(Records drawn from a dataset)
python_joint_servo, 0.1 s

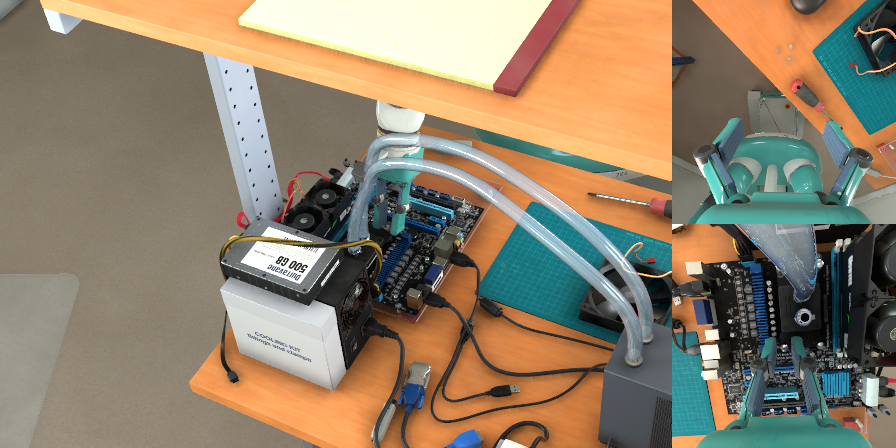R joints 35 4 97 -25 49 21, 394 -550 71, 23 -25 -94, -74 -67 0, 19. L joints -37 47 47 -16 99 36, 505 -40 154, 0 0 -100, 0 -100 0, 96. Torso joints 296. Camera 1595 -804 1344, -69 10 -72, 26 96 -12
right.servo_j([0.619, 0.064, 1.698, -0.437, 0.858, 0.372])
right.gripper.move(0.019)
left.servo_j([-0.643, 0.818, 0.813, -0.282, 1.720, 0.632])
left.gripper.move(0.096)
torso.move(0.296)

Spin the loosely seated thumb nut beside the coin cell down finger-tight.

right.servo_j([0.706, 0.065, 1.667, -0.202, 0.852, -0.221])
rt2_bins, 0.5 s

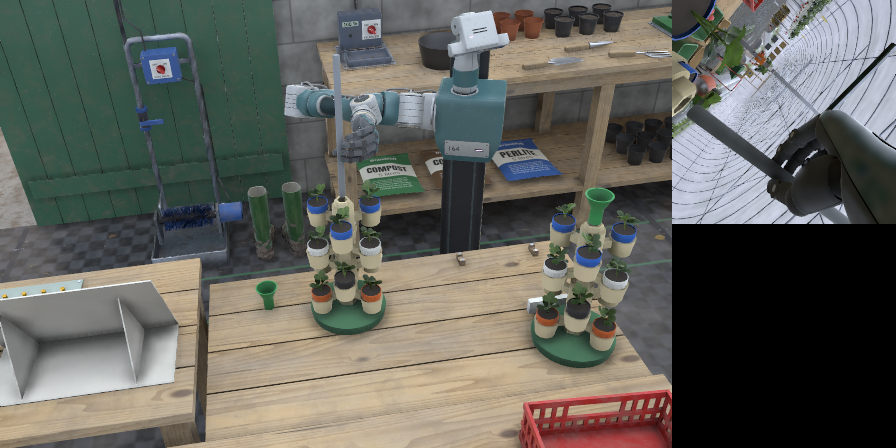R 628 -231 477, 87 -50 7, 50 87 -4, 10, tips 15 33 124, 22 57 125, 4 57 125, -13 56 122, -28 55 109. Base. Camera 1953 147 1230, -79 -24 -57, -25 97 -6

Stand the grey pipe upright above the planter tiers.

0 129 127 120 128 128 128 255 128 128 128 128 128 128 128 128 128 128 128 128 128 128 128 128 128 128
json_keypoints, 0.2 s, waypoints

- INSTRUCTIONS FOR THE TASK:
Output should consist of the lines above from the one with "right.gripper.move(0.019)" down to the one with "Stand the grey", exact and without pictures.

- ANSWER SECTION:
right.gripper.move(0.019)
left.servo_j([-0.643, 0.818, 0.813, -0.282, 1.720, 0.632])
left.gripper.move(0.096)
torso.move(0.296)

Spin the loosely seated thumb nut beside the coin cell down finger-tight.

right.servo_j([0.706, 0.065, 1.667, -0.202, 0.852, -0.221])
rt2_bins, 0.5 s

R 628 -231 477, 87 -50 7, 50 87 -4, 10, tips 15 33 124, 22 57 125, 4 57 125, -13 56 122, -28 55 109. Base. Camera 1953 147 1230, -79 -24 -57, -25 97 -6

Stand the grey pipe upright above the planter tiers.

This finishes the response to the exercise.